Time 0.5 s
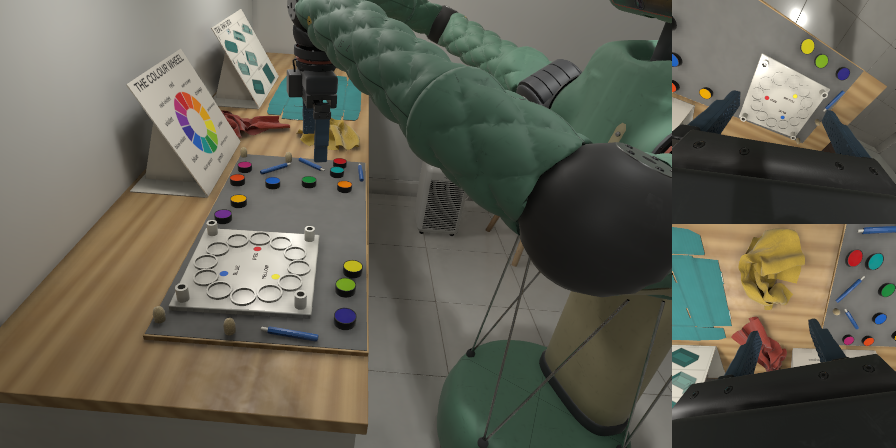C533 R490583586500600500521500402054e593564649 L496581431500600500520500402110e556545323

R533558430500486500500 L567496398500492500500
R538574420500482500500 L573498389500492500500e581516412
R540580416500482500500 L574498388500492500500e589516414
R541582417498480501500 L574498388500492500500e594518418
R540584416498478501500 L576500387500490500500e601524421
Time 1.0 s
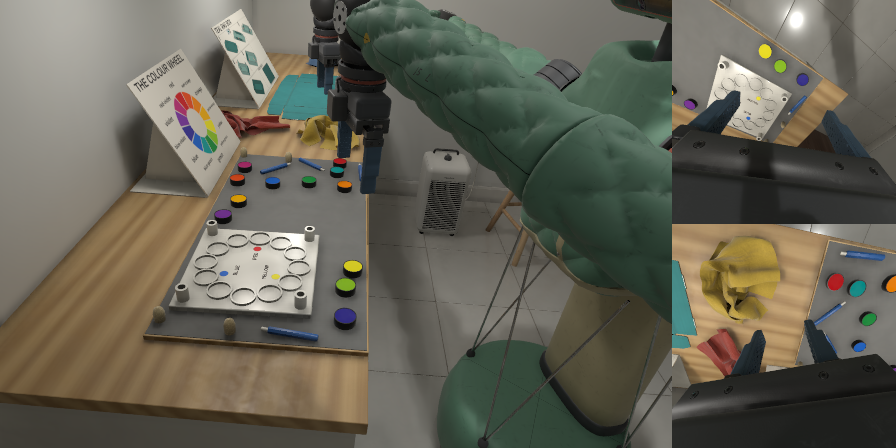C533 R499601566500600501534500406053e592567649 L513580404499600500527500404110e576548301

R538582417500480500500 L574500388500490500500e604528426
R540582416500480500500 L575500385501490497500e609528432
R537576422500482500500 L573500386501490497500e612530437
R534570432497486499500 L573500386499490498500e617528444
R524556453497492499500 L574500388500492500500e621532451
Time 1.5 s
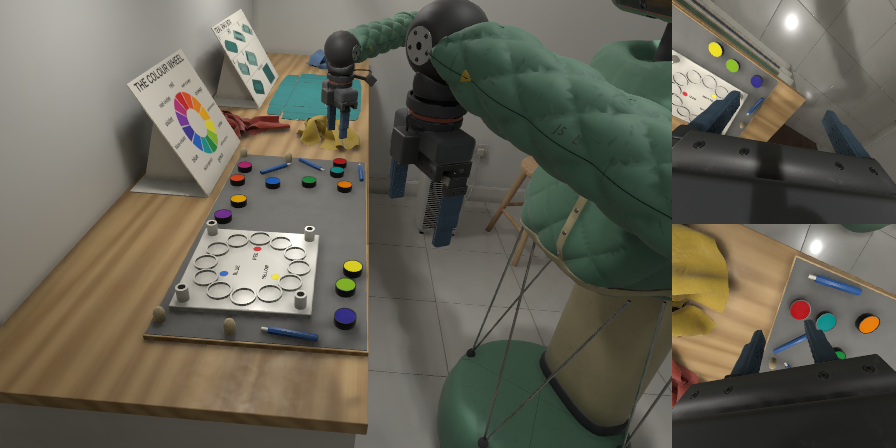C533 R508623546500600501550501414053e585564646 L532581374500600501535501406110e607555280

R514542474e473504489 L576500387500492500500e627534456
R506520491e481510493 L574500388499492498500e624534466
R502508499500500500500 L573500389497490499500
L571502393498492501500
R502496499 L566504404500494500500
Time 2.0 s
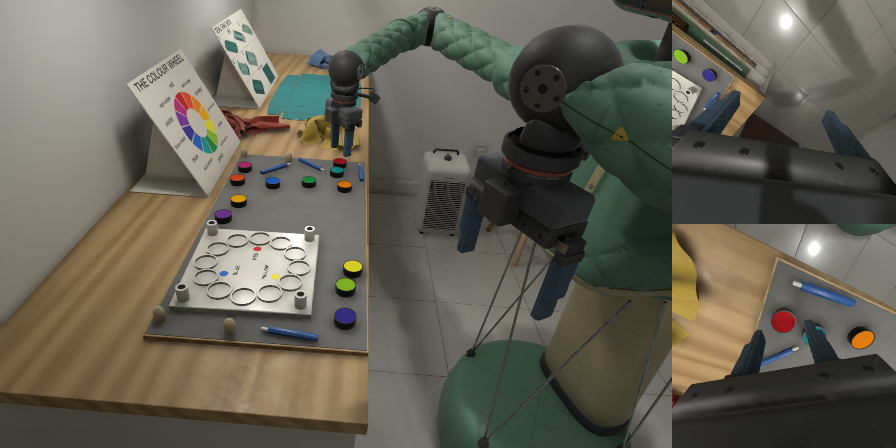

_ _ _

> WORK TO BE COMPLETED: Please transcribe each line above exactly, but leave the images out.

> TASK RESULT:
Time 0.5 s
C533 R490583586500600500521500402054e593564649 L496581431500600500520500402110e556545323

R533558430500486500500 L567496398500492500500
R538574420500482500500 L573498389500492500500e581516412
R540580416500482500500 L574498388500492500500e589516414
R541582417498480501500 L574498388500492500500e594518418
R540584416498478501500 L576500387500490500500e601524421
Time 1.0 s
C533 R499601566500600501534500406053e592567649 L513580404499600500527500404110e576548301

R538582417500480500500 L574500388500490500500e604528426
R540582416500480500500 L575500385501490497500e609528432
R537576422500482500500 L573500386501490497500e612530437
R534570432497486499500 L573500386499490498500e617528444
R524556453497492499500 L574500388500492500500e621532451
Time 1.5 s
C533 R508623546500600501550501414053e585564646 L532581374500600501535501406110e607555280

R514542474e473504489 L576500387500492500500e627534456
R506520491e481510493 L574500388499492498500e624534466
R502508499500500500500 L573500389497490499500
L571502393498492501500
R502496499 L566504404500494500500
Time 2.0 s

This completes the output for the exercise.